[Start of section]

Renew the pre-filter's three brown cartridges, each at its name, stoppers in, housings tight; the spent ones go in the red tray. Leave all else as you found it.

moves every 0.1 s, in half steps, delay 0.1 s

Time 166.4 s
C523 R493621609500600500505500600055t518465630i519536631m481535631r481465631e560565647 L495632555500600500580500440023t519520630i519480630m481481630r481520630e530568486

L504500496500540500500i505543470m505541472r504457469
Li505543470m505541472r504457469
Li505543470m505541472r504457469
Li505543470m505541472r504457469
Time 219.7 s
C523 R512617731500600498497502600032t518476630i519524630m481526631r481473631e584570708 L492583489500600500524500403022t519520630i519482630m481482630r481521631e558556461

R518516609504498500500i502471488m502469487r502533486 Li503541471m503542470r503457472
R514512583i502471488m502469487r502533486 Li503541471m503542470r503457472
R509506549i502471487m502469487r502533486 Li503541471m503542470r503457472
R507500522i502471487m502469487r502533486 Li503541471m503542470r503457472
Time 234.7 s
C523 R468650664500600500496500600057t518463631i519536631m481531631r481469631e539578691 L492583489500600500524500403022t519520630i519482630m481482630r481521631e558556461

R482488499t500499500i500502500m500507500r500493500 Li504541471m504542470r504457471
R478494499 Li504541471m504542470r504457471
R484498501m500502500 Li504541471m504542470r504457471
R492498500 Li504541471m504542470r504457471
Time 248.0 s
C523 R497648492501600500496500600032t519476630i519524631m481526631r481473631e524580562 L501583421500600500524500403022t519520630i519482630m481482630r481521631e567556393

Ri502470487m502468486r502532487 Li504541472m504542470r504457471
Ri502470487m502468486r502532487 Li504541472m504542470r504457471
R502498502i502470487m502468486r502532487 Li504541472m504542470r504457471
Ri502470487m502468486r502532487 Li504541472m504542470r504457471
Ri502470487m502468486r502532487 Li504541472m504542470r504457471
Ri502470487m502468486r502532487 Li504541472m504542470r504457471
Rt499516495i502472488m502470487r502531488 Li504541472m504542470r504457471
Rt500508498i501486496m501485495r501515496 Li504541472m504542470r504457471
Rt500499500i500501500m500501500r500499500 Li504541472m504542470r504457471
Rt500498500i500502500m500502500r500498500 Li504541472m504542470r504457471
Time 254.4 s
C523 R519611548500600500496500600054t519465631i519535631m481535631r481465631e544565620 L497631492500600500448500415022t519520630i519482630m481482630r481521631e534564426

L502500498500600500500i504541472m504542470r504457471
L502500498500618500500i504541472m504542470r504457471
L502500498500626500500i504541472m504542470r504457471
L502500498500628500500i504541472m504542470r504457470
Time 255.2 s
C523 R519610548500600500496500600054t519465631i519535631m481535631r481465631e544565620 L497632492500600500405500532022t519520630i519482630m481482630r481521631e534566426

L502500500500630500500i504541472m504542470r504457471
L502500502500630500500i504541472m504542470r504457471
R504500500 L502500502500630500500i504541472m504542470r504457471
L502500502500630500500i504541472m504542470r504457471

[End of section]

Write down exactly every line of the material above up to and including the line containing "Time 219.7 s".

Renew the pre-filter's three brown cartridges, each at its name, stoppers in, housings tight; the spent ones go in the red tray. Leave all else as you found it.

moves every 0.1 s, in half steps, delay 0.1 s

Time 166.4 s
C523 R493621609500600500505500600055t518465630i519536631m481535631r481465631e560565647 L495632555500600500580500440023t519520630i519480630m481481630r481520630e530568486

L504500496500540500500i505543470m505541472r504457469
Li505543470m505541472r504457469
Li505543470m505541472r504457469
Li505543470m505541472r504457469
Time 219.7 s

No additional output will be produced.